Disaster Recovery Plan: Would Your SMB Survive a Crash Tomorrow Morning?

A DRP isn't a 200-page document. It's knowing what to do when everything goes down.

TL;DR: A disaster recovery plan (DRP) defines how your organization gets back up and running after a major incident. You don't need a 200-page document: identify your critical systems, set your recovery objectives (RPO/RTO), document your restoration procedures, and test the whole thing at least once a year. If your DRP is "we'll call the IT guy," you don't have a DRP.

Your server catches fire tomorrow morning at 3 a.m. Your accountant arrives at the office at 8 a.m. and nothing works. Your email is dead, your ERP won't respond, your website is showing an error. What happens next?

If the answer is "I don't know," you're not alone. Nearly half of all SMBs have no formal plan for this kind of situation. And fire isn't even the most likely scenario: ransomware that encrypts everything, a hard drive that fails, an update that goes sideways, or simply someone deleting the wrong folder by accident. It happens every day.

The problem is that most people confuse "having backups" with "having a recovery plan." It's like saying "I have a fire extinguisher, so I have an evacuation plan." Backups are one ingredient. The DRP is the full recipe.

A DRP, the short version

A disaster recovery plan (DRP) is a document that answers one simple question: if everything goes down, who does what, in what order, to get the organization running again?

That includes backups, yes. But also: who has the access to restore? Which machine do we restore to if the server is dead? How long does it take? Do we lose data, and how much? Who calls the clients to warn them? Who contacts the hosting provider?

A DRP isn't a theoretical document you write once and stick in a drawer. It's a living tool that has to be tested, kept up to date, and known by the people who will execute it. If the only person who knows how to restore the backups is on vacation in Mexico when the server crashes, your DRP is worthless.

The scenarios that actually happen

We tend to think of "disaster" as a fire or a flood. It's possible, but it's far from the most common. Here's what we see in the field:

Ransomware: an employee clicks on the wrong attachment, and within a few hours all your files are encrypted. The attacker demands a ransom. Even if you pay (which we don't recommend), there's no guarantee you'll get your data back. It's the most common and most devastating scenario for SMBs. If your backups are on the same network, they're probably encrypted too.

Hardware failure: a hard drive that fails, a RAID controller that goes bad, a power supply that burns out. It happens without warning. If your server is 5 years old and has never been replaced, it's a question of when, not if.

Human error: someone deletes the wrong database, overwrites a critical file, or runs an update that breaks everything. It's more frequent than you'd think, and it's often the hardest to detect quickly.

Cloud provider outage: your host has a problem, your SaaS provider is down, or your email provider goes offline. You have no control over it, but you suffer the impact anyway. And no, Google and Microsoft don't guarantee your data.

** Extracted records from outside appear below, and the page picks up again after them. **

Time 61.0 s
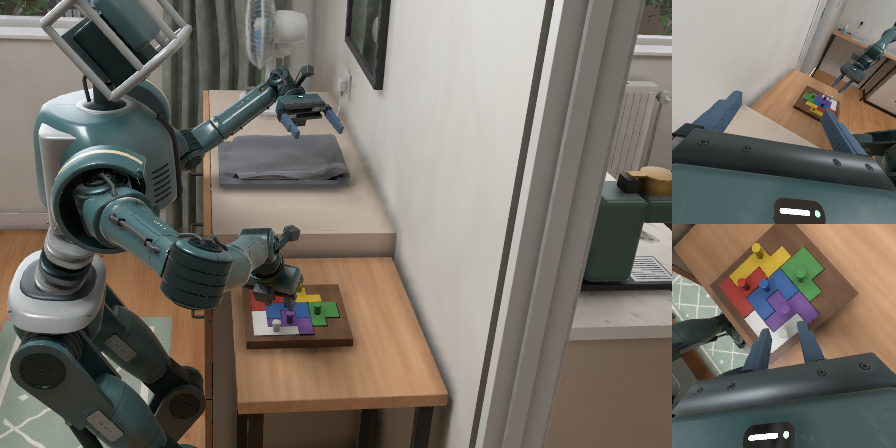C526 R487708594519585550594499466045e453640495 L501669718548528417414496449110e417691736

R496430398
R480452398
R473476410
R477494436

Physical disaster: fire, flood, water damage, equipment theft. Less frequent, but when it happens, it's total. If your only backup is on a hard drive in the same office as your server, you lose everything.

RPO and RTO: the two numbers to know

Before you plan anything, you have to answer two fundamental questions:

RPO (Recovery Point Objective): how much data can you afford to lose? If your last backup was last night and the server goes down at 4 p.m., you lose a full day of work. For some organizations, that's acceptable. For others, losing an hour of transactions is catastrophic. The RPO dictates how often you back up.

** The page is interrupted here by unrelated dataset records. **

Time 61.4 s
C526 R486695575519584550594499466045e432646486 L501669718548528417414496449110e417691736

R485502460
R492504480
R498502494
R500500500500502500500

RTO (Recovery Time Objective): how long can you afford to be down? If it takes 4 hours to restore everything, will your organization survive? Will your clients accept 4 hours without service? The RTO dictates your recovery strategy: do you restore to the same server (slower), fail over to a standby server (faster), or run real-time replication (the fastest, but the most expensive)?

The thing is, the RPO and RTO aren't the same for all your systems. Your marketing website can probably be down for 24 hours without a catastrophe. Your billing system or your email is another story.

How much does an outage cost?

Recent studies estimate that downtime costs between $8,000 and $25,000 an hour for a typical SMB. But that figure hides a lot of nuance.

To calculate your own cost, think about:

Factor	How to calculate it
Lost productivity	Number of affected employees x average hourly wage x duration of the outage
Direct revenue loss	Daily revenue / business hours x duration of the outage
Restoration costs	Hours of technical work (in-house + external consultants)
Lost clients	Hard to quantify, but real: a client who can't reach you calls a competitor
Reputational damage	Long-term impact on the trust of clients and partners
Contractual penalties	If you have service-level agreements (SLAs) with your clients

For a 20-person SMB with an average wage of $30/h, lost productivity alone represents $600/h. Add in lost revenue and restoration costs, and a full day of downtime can easily exceed $10,000. That's often more than the cost of a complete DRP.

The minimum viable DRP for an SMB

A 20-person SMB doesn't need the same DRP as a bank. But it does need a DRP. Here's the bare minimum:

1. Inventory of critical systems. Make a list of everything your organization needs to function: email, ERP, accounting, file sharing, website, telephony. Rank them by priority. What has to come back first?

2. Recovery objectives. For each critical system, define your RPO and your RTO. Be realistic: a 15-minute RTO when your only strategy is to restore a backup onto a new server is fiction.

3. A backup strategy that follows the 3-2-1 rule. Three copies of your data, on two different types of media, with one copy off-site. If all your backups are on the same server, or in the same office, it's not a plan, it's wishful thinking. We'll cover the 3-2-1 rule in detail in an upcoming article.

4. Documented restoration procedures. Not "we'll restore the backup." Actual steps: which server, with which account, which command, in what order. Detailed enough that someone other than your lead technician could do it.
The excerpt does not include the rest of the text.